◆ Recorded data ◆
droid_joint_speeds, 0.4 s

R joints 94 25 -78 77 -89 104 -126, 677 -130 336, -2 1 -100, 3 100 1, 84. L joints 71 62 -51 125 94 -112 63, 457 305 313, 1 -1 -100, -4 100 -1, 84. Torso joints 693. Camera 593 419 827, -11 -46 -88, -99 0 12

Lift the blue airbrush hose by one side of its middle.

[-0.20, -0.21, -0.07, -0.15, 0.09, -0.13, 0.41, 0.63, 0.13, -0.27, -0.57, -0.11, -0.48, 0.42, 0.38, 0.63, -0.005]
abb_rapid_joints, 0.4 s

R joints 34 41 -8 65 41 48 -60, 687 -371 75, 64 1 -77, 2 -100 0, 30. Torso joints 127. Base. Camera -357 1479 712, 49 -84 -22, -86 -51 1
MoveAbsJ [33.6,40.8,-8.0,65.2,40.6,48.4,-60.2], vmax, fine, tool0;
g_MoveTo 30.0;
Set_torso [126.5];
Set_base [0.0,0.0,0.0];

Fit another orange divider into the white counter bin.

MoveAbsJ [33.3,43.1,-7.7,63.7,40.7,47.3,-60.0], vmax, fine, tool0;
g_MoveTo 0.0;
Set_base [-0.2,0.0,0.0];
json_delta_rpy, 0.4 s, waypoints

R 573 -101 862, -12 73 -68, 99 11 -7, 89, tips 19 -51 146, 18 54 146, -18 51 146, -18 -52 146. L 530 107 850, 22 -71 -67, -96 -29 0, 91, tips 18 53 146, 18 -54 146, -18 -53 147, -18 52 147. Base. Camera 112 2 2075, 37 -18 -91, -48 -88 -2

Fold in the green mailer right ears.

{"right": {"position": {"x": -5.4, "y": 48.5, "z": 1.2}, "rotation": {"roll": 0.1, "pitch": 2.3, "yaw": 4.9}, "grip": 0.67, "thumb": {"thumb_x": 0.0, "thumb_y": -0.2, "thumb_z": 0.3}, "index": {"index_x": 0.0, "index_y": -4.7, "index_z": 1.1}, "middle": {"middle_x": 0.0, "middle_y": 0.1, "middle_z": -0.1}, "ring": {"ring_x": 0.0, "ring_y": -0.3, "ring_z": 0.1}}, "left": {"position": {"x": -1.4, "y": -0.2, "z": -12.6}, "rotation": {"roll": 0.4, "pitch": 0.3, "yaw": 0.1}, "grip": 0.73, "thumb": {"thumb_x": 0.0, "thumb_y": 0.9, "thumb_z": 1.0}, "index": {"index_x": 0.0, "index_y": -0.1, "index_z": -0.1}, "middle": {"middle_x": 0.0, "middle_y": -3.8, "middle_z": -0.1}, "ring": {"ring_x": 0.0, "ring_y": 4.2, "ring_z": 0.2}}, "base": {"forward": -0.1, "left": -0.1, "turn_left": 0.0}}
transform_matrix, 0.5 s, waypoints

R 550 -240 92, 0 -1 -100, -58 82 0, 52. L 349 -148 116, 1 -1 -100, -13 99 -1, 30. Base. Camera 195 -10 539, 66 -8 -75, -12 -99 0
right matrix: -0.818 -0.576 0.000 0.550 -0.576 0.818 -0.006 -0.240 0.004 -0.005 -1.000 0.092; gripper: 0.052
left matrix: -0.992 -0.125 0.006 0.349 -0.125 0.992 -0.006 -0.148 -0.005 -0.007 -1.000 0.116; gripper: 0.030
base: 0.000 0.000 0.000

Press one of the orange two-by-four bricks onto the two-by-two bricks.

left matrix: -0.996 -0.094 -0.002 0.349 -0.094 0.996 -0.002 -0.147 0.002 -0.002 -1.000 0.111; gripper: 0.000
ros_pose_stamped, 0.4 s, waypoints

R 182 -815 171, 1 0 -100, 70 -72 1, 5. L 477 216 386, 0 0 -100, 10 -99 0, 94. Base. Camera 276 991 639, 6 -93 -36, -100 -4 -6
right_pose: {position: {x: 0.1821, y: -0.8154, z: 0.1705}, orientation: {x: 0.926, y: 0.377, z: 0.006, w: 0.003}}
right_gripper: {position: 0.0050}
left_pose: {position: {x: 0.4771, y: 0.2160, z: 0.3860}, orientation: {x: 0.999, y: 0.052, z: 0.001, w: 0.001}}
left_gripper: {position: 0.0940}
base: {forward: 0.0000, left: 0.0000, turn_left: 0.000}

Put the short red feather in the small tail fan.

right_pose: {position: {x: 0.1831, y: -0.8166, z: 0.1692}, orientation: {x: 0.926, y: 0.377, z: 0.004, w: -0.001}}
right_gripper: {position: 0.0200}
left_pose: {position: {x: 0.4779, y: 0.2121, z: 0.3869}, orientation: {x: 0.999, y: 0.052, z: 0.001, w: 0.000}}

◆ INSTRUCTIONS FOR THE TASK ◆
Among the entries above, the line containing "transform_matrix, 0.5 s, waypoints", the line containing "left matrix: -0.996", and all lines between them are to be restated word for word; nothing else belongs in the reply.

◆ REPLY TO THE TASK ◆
transform_matrix, 0.5 s, waypoints

R 550 -240 92, 0 -1 -100, -58 82 0, 52. L 349 -148 116, 1 -1 -100, -13 99 -1, 30. Base. Camera 195 -10 539, 66 -8 -75, -12 -99 0
right matrix: -0.818 -0.576 0.000 0.550 -0.576 0.818 -0.006 -0.240 0.004 -0.005 -1.000 0.092; gripper: 0.052
left matrix: -0.992 -0.125 0.006 0.349 -0.125 0.992 -0.006 -0.148 -0.005 -0.007 -1.000 0.116; gripper: 0.030
base: 0.000 0.000 0.000

Press one of the orange two-by-four bricks onto the two-by-two bricks.

left matrix: -0.996 -0.094 -0.002 0.349 -0.094 0.996 -0.002 -0.147 0.002 -0.002 -1.000 0.111; gripper: 0.000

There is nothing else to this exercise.